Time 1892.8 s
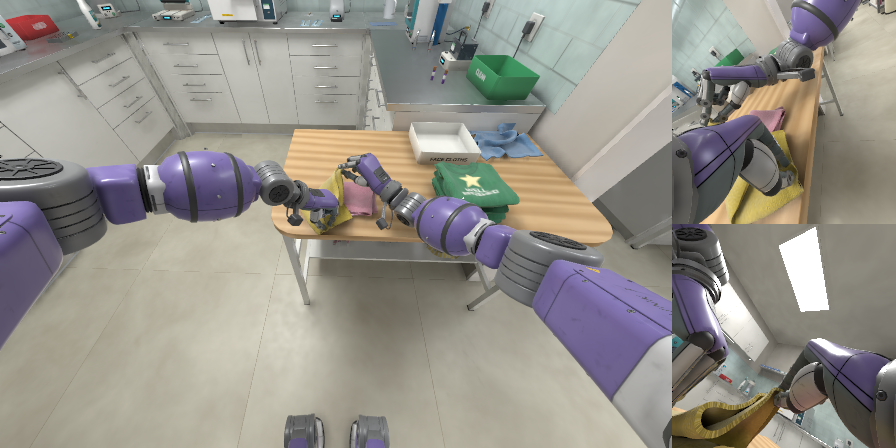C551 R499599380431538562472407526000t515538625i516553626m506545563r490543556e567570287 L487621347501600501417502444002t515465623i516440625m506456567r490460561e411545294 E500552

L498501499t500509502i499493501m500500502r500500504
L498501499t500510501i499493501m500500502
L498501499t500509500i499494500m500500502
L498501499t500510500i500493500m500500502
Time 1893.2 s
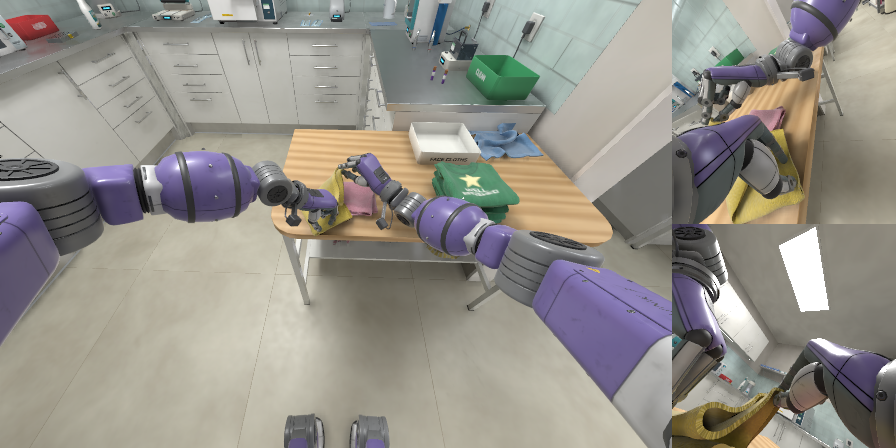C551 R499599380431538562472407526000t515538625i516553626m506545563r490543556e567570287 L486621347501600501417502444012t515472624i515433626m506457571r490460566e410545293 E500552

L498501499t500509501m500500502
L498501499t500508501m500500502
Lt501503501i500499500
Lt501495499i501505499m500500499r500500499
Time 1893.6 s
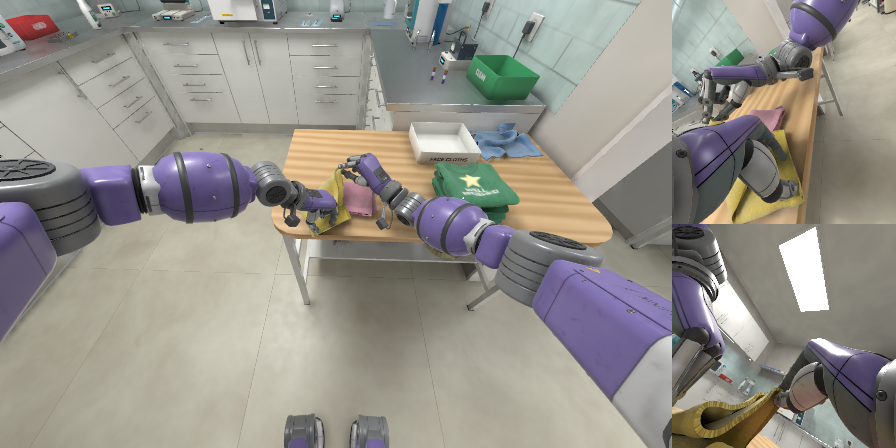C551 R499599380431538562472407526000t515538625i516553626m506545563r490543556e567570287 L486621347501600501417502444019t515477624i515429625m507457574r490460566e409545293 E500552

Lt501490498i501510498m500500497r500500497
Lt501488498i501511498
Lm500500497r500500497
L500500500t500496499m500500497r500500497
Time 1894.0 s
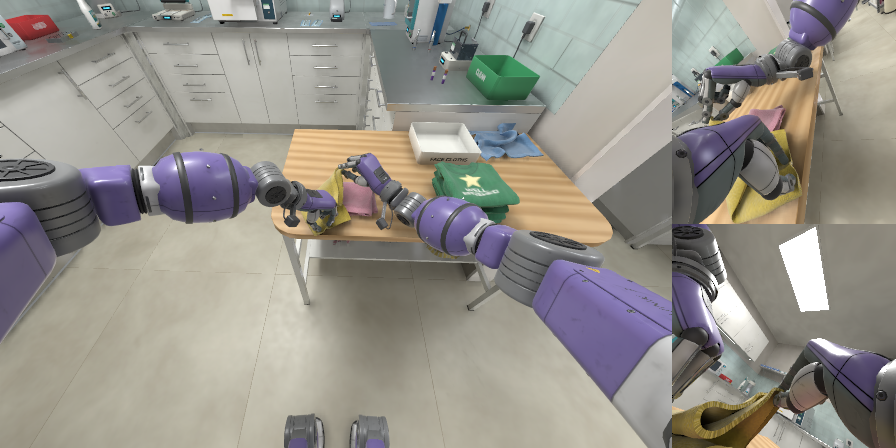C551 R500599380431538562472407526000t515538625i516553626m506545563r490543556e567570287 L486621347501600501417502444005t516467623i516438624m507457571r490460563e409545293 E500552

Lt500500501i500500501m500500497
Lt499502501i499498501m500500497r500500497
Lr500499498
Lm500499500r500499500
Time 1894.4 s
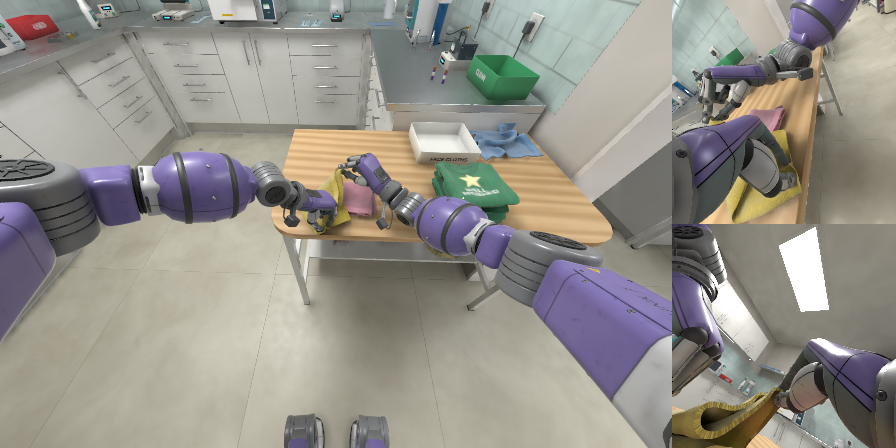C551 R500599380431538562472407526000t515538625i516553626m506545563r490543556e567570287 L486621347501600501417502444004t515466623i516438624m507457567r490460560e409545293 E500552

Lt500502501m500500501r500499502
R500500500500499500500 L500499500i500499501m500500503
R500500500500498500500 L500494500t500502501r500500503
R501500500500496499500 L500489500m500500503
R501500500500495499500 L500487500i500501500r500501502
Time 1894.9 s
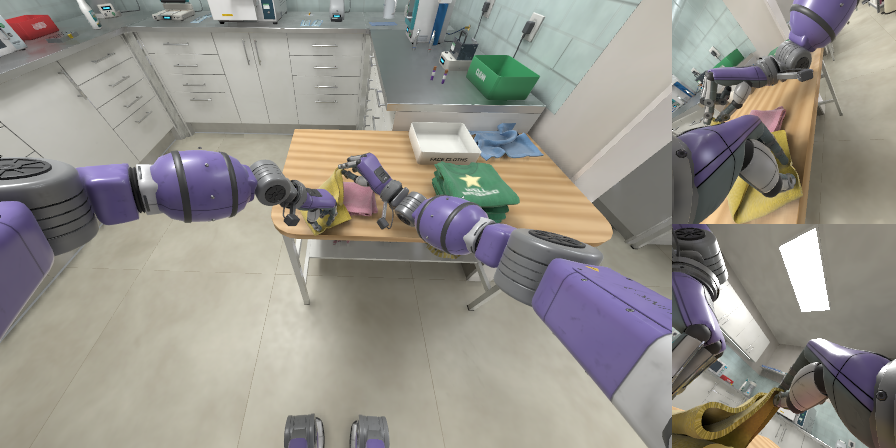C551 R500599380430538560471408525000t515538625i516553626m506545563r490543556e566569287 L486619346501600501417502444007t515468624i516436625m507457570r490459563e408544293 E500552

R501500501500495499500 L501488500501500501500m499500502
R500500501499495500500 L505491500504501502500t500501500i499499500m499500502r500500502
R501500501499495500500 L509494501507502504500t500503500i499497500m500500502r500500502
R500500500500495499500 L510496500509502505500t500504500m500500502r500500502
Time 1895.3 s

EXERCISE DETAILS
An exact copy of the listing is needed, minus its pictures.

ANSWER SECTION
Time 1892.8 s
C551 R499599380431538562472407526000t515538625i516553626m506545563r490543556e567570287 L487621347501600501417502444002t515465623i516440625m506456567r490460561e411545294 E500552

L498501499t500509502i499493501m500500502r500500504
L498501499t500510501i499493501m500500502
L498501499t500509500i499494500m500500502
L498501499t500510500i500493500m500500502
Time 1893.2 s
C551 R499599380431538562472407526000t515538625i516553626m506545563r490543556e567570287 L486621347501600501417502444012t515472624i515433626m506457571r490460566e410545293 E500552

L498501499t500509501m500500502
L498501499t500508501m500500502
Lt501503501i500499500
Lt501495499i501505499m500500499r500500499
Time 1893.6 s
C551 R499599380431538562472407526000t515538625i516553626m506545563r490543556e567570287 L486621347501600501417502444019t515477624i515429625m507457574r490460566e409545293 E500552

Lt501490498i501510498m500500497r500500497
Lt501488498i501511498
Lm500500497r500500497
L500500500t500496499m500500497r500500497
Time 1894.0 s
C551 R500599380431538562472407526000t515538625i516553626m506545563r490543556e567570287 L486621347501600501417502444005t516467623i516438624m507457571r490460563e409545293 E500552

Lt500500501i500500501m500500497
Lt499502501i499498501m500500497r500500497
Lr500499498
Lm500499500r500499500
Time 1894.4 s
C551 R500599380431538562472407526000t515538625i516553626m506545563r490543556e567570287 L486621347501600501417502444004t515466623i516438624m507457567r490460560e409545293 E500552

Lt500502501m500500501r500499502
R500500500500499500500 L500499500i500499501m500500503
R500500500500498500500 L500494500t500502501r500500503
R501500500500496499500 L500489500m500500503
R501500500500495499500 L500487500i500501500r500501502
Time 1894.9 s
C551 R500599380430538560471408525000t515538625i516553626m506545563r490543556e566569287 L486619346501600501417502444007t515468624i516436625m507457570r490459563e408544293 E500552

R501500501500495499500 L501488500501500501500m499500502
R500500501499495500500 L505491500504501502500t500501500i499499500m499500502r500500502
R501500501499495500500 L509494501507502504500t500503500i499497500m500500502r500500502
R500500500500495499500 L510496500509502505500t500504500m500500502r500500502
Time 1895.3 s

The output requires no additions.